- Born: 1974 (age 51–52) Doueir, Lebanon
- Occupations: Airline Captain, Middle East Airlines
- Spouse: Fadi Khalil

= Rola Hoteit =

Pilot

Rola Hoteit (Arabic: رولا حطيط) is the first Lebanese female airline captain to ever work for Middle East Airlines, flying the Airbus 320 and Airbus 330. Hoteit also serves as Regional Vice President of IFALPA for the Middle East Region.

==Early life==

Hoteit was born to a Shiite family in 1974 in a small town in Lebanon, Doueir. She has had an aptitude for mathematics since she was a child, and before considering pilot training, she had envisioned a career in mathematics for herself. During her childhood, as a result of the ongoing war in Lebanon, Hoteit faced major difficulties from regular switching between schools, as well as, being obliged to resort to home schooling at times. Nevertheless, Hoteit successfully managed to complete her studies and join the American University of Beirut (AUB).

==Career ==
As Hoteit describes, she was pursuing her BS in mathematics at the American University of Beirut when a turn of events resulted in her deciding to become a pilot.

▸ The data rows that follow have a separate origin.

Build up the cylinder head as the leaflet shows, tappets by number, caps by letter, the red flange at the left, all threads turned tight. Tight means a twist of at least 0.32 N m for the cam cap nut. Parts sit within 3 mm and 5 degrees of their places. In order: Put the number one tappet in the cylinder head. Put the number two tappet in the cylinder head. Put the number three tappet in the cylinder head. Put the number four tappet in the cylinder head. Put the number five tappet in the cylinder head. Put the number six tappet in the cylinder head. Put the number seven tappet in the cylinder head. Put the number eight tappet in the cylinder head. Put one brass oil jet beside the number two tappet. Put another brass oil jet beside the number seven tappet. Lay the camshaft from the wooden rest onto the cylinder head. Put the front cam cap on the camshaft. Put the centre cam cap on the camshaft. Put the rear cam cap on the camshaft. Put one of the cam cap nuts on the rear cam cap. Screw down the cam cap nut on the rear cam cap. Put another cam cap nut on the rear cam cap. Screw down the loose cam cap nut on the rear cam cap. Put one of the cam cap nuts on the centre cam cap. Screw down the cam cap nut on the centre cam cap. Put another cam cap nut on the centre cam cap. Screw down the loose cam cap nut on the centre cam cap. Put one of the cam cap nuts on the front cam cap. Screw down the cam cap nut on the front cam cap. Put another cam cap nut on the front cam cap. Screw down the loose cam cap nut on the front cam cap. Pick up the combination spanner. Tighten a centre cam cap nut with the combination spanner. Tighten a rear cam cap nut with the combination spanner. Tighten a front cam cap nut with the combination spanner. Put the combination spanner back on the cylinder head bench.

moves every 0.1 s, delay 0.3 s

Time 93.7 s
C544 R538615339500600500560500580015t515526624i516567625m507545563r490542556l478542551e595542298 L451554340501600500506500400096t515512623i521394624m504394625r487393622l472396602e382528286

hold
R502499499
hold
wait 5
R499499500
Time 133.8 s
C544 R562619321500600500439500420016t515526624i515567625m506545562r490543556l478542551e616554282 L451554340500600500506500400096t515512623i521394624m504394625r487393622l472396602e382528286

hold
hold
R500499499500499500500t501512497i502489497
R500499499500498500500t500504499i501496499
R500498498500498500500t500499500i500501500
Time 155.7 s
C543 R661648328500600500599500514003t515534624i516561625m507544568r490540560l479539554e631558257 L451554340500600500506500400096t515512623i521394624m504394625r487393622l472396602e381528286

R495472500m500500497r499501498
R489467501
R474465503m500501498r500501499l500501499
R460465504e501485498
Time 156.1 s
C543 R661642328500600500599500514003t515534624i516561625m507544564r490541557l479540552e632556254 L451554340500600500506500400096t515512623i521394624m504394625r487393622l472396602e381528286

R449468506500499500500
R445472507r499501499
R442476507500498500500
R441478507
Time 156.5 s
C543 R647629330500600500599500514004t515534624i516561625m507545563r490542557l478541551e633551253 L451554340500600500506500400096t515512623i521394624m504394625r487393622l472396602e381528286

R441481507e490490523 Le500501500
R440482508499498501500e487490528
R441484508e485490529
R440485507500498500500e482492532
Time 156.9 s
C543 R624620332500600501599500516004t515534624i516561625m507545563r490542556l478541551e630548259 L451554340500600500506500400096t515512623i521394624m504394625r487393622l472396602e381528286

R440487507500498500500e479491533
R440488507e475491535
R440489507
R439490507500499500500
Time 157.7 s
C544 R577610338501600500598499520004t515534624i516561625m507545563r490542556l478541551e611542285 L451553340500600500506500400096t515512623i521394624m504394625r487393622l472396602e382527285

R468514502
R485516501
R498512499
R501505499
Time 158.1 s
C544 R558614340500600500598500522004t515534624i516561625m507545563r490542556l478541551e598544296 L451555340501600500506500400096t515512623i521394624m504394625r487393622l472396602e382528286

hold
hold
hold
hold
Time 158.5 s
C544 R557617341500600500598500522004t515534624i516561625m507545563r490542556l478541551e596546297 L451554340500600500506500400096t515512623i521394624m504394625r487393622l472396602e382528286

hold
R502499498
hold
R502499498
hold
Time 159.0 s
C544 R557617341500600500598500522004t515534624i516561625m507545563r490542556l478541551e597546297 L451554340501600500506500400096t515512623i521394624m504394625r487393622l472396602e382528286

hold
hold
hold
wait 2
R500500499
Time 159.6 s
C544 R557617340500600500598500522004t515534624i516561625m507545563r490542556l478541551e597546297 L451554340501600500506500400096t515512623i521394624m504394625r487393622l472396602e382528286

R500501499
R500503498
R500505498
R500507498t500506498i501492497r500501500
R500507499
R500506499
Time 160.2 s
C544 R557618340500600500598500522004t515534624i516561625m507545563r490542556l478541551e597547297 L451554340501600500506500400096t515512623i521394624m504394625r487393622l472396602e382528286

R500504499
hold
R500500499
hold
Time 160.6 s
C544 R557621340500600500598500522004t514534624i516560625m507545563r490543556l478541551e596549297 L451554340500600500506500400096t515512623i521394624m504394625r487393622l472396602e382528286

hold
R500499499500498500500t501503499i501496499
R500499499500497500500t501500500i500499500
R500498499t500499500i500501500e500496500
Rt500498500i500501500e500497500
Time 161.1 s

During the summer semester of her Sophomore year, in 1993, a male classmate saw a recruitment advertisement for the Middle East Airlines regarding a search for potential pilots, and both males and females were allowed to apply. Her classmate proceeded to mock the advertisement as he had the impression that women could hardly drive cars and that it would be absurd for an airline pilot to be a woman. Hoteit details that, even though she had never considered becoming an airline captain, this specifically angered her to the point of challenging her classmate to sit for the entrance exam and see who could get higher grades.

Hoteit was the only female among the nine people who passed the professional examination, which included written, medical, psychometric, fixed simulator, IQ, Mechanical comprehension, and eye-hand coordination exam. She was later accepted to start as a cadet pilot with MEA. Once she finished her sophomore year, she left to Scotland, Perth, where she started her training and later received her Airline Transport Pilot License (ATPL). During her years of training, she met her, then, future husband, a fellow Lebanese and an airline captain as well, who is now head of the Lebanese Pilots Association.

Ten years later, Hoteit returned to finish her BS in mathematics at the American University of Beirut. She completed her studies while flying at the same time and graduated in 2003 when her elder son was only 2 years old. In 2013, Hoteit rejoined AUB to pursue a Masters Degree in Philosophy.

Hoteit served as a first officer, or co-pilot, for 15 years, until she got her promotion, thus becoming the first female captain in the MEA and Lebanon. She also further continued her studies, obtaining an Aviation Psychology degree from the University of Graz, Austria.

Currently, Hoteit is the Regional Vice President (Middle East) with IFALPA.

=== Obstacles and difficulties ===
Hoteit's very first challenge was to get her father to accept her career-path choice. This was the result of the ingrained mentality that middle eastern families go by, bringing up a liberal girl and her father's belief that flying a plane would be a waste of her intelligence, instead of pursuing a PhD in Mathematics. Nevertheless, with a little help from her mother, who is a mathematics teacher herself, Hoteit was able to convince her father that her choice to become a pilot was the right one for her.

Talking about her experience, she recalled, "I had to undergo extremely tough tests...much tougher than those a male pilot would have to undergo." She reasoned this by clarifying that “being the first woman pilot," her training was like a "pilot project, a model for future female candidates.” And as per Hoteit, since women are "more emotional and sensitive by nature", the trainers had to test her performance under pressure in the most extreme possible scenarios. Even when she successfully finished her training and came back to Beirut to get her national license, her colleagues showed "a lot of negativity" and shock for her gender.

Hoteit led her first single trip on March 16, 2011, heading to the Jordanian capital Amman. Onboard among the passengers was Former Prime Minister Tammam Salam. She stated that during that flight, some passengers were irritated by the fact that the pilot was a female.

Hoteit, being a mother of two, described that the biggest challenge for women, especially women pilots, is balancing between career and family life. Being a pilot, night schedules are often unavoidable, which according to Hoteit, was the main obstacle between her and her family. Furthermore, she shared that her work often kept her from caring for her children, and that once her son was hospitalized while she and her husband, also an airline pilot, were away on duty.

Hoteit also said that after the 2006 Lebanese War, both, she and her husband, decided never to be on command at the same time.

==Recognition==
Upon becoming the first female ever to break into a male-dominant field, the BBC recognized Hoteit among the Top 100 Women in the World in 2016. She was additionally selected as one of the top 100 influential Lebanese figures in the world, as featured in the book, "The 100: Meet 100 Influential Lebanese Figures Around the Globe". She has also been given the honorary fellowship title from the Royal Aeronautical Society in the United Kingdom.